Evidence for a salt bridge between transmembrane segments 5 and 6 of the yeast plasma-membrane H+-ATPase.

The plasma-membrane H+-ATPase of Saccharomyces cerevisiae, which belongs to the P2 subgroup of cation-transporting ATPases, is encoded by the PMA1 gene and functions physiologically to pump protons out of the cell. This study has focused on hydrophobic transmembrane segments M5 and M6 of the H+-ATPase. In particular, a conserved aspartate residue near the middle of M6 has been found to play a critical role in the structure and biogenesis of the ATPase. Site-directed mutants in which Asp-730 was replaced by an uncharged residue (Asn or Val) were abnormally sensitive to trypsin, consistent with the idea that the proteins were poorly folded, and immunofluorescence confocal microscopy showed them to be arrested in the endoplasmic reticulum. Similar defects are known to occur when either Arg-695 or His-701 in M5 is replaced by a neutral residue (Dutra, M. B., Ambesi, A., and Slayman, C. W. (1998) J. Biol. Chem. 273, 17411-17417). To search for possible charge-charge interactions between Asp-730 and Arg-695 or His-701, double mutants were constructed in which positively and negatively charged residues were swapped or eliminated.
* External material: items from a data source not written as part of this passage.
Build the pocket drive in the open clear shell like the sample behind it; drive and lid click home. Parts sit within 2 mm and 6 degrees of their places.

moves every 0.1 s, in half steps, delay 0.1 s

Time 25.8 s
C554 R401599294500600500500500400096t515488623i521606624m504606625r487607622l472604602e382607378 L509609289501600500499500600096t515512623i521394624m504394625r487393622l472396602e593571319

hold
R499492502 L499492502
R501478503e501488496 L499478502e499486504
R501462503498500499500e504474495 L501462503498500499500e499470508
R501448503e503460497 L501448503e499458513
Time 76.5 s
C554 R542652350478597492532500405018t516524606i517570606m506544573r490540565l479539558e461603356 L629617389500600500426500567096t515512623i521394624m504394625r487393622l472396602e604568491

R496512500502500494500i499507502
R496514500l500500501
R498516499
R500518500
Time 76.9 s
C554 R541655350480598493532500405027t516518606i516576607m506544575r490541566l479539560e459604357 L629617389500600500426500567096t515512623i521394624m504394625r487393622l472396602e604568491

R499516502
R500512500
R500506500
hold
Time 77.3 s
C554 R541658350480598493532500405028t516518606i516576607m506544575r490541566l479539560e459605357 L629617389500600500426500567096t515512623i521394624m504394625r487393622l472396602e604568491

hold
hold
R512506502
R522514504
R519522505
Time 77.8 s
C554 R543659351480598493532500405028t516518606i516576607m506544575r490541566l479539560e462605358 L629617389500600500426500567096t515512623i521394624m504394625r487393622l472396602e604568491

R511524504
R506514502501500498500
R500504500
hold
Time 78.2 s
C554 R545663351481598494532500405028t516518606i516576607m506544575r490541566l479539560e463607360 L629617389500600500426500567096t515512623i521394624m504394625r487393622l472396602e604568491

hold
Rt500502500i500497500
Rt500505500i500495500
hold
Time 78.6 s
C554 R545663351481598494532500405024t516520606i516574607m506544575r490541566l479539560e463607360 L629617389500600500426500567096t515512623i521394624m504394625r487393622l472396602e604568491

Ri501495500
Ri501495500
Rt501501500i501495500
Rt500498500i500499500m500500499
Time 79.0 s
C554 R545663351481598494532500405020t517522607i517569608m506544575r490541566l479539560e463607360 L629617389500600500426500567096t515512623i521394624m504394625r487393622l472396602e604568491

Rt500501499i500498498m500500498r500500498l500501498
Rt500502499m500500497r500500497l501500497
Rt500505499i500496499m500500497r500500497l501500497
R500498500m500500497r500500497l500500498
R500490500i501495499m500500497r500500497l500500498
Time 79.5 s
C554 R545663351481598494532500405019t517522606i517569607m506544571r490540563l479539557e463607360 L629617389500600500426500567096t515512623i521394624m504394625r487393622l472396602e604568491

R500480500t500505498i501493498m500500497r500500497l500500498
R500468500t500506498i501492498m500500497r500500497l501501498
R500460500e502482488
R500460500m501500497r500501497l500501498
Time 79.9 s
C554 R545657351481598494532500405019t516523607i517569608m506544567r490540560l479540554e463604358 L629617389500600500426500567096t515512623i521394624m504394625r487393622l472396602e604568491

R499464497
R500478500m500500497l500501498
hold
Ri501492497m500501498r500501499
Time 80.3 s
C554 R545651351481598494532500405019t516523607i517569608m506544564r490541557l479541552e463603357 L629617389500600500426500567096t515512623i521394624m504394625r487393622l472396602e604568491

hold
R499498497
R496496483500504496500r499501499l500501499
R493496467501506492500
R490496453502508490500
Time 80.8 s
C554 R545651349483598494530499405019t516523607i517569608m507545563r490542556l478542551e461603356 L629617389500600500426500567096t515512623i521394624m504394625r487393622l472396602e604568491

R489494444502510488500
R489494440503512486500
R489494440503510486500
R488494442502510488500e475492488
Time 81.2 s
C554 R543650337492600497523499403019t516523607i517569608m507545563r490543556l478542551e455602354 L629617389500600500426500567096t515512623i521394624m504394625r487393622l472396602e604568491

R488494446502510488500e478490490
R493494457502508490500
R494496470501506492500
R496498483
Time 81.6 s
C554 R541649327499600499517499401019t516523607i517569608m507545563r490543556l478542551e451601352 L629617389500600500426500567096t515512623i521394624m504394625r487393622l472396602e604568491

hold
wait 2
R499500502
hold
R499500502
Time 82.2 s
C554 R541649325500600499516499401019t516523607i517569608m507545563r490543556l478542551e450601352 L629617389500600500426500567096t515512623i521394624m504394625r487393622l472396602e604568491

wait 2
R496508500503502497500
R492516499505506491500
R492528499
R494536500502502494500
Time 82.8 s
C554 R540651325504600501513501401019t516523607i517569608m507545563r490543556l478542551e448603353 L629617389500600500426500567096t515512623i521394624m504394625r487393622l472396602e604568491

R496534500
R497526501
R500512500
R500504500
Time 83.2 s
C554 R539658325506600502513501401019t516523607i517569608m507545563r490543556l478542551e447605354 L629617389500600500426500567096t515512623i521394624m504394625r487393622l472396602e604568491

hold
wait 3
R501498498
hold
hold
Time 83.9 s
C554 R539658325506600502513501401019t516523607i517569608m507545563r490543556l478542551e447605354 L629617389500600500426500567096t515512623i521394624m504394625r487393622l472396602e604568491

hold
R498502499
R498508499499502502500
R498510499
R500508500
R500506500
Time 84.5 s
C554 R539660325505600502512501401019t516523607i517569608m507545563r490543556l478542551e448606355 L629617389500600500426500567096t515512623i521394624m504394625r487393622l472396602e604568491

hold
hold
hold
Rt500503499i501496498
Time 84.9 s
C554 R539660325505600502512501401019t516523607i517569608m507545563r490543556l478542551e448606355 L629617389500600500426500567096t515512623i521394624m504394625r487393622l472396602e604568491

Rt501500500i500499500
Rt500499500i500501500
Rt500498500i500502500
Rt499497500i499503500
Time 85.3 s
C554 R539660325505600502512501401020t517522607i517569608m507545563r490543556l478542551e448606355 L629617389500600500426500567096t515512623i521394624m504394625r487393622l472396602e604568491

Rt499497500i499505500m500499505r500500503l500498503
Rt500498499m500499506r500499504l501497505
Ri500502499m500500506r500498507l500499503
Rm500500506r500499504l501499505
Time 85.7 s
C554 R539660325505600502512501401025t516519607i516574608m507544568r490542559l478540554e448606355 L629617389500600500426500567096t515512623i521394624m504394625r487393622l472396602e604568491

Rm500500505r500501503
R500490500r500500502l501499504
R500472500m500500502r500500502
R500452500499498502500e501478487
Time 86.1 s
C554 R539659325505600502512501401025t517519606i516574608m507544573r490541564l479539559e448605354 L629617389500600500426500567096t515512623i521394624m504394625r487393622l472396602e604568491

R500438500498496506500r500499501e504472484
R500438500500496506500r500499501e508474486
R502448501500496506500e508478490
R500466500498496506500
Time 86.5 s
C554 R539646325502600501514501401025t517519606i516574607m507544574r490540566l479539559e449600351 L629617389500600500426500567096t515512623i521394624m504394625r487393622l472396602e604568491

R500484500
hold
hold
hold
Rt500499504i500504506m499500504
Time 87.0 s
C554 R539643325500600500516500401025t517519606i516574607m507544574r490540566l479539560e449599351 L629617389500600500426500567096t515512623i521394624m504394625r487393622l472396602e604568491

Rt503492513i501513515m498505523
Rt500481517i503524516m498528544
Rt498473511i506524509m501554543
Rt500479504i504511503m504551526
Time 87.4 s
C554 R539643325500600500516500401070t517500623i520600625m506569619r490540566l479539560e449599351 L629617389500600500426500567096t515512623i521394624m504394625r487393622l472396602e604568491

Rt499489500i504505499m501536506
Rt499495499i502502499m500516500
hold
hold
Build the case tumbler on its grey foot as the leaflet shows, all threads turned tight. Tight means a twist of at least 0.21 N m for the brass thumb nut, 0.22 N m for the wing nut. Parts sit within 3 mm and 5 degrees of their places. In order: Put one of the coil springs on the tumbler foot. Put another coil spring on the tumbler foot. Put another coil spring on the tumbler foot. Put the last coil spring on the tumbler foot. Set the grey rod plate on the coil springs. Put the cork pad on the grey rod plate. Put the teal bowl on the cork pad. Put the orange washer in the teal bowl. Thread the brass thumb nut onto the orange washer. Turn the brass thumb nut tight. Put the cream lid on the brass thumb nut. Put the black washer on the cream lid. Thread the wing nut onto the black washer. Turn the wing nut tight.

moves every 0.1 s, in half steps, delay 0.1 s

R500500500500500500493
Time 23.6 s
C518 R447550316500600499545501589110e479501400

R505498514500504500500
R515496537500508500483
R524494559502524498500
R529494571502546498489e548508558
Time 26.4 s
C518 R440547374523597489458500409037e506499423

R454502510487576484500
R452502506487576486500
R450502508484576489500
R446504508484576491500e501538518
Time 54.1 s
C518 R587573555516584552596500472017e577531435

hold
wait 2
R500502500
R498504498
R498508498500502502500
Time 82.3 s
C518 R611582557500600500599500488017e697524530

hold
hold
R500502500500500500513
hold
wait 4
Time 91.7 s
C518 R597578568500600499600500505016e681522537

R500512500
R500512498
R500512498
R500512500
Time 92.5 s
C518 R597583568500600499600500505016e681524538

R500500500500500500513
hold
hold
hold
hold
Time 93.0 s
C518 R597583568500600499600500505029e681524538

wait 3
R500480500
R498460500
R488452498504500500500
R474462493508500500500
Strikingly, two of the double mutants (R695D/D730R and R695A/D730A) regained the capacity for normal biogenesis and displayed near-normal rates of ATP hydrolysis and ATP-dependent H+ pumping. These results demonstrate that neither Arg-695 nor Asp-730 is required for enzymatic activity or proton transport, but suggest that there is a salt bridge between the two residues, linking M5 and M6 of the 100-kDa polypeptide.